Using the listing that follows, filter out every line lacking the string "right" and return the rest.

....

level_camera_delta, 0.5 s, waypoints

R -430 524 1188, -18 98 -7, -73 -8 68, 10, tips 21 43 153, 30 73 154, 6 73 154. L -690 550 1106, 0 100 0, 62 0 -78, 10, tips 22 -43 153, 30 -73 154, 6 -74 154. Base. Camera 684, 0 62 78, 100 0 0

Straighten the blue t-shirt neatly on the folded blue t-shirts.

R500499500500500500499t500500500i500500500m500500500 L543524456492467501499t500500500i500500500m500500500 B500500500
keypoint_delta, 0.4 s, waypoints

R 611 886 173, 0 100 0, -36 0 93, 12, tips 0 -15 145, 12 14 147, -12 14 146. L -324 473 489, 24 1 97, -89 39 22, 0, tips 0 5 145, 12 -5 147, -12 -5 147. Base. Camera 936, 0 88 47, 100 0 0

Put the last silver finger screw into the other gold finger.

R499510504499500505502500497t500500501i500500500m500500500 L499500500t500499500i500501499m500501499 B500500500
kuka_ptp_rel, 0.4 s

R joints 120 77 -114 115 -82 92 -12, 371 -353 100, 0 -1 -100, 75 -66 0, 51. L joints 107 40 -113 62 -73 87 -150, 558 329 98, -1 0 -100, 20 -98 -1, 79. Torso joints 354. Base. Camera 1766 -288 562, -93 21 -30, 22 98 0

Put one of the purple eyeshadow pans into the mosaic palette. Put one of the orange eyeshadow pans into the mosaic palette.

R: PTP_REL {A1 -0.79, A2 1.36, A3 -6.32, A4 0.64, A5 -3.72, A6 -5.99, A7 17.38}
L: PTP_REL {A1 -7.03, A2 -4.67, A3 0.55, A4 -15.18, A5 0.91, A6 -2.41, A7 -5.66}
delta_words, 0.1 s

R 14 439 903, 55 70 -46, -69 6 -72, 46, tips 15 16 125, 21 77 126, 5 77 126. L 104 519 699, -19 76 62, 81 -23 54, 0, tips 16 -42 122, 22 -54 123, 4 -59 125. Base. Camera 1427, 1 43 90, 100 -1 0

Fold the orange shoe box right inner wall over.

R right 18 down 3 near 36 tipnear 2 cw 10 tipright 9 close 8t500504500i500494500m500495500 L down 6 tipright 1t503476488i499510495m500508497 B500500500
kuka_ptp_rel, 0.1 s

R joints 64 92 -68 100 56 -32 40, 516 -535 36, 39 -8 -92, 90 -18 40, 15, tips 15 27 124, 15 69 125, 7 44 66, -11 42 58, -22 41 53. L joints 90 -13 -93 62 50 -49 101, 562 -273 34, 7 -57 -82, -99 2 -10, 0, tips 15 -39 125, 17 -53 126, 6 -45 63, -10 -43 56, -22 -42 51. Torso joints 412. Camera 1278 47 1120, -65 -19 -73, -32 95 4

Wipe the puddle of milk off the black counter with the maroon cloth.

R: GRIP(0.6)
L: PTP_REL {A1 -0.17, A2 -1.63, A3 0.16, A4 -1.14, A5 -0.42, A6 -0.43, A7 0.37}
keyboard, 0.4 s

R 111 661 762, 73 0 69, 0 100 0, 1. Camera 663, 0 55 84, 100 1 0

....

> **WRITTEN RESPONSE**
Fold the orange shoe box right inner wall over.
R right 18 down 3 near 36 tipnear 2 cw 10 tipright 9 close 8t500504500i500494500m500495500 L down 6 tipright 1t503476488i499510495m500508497 B500500500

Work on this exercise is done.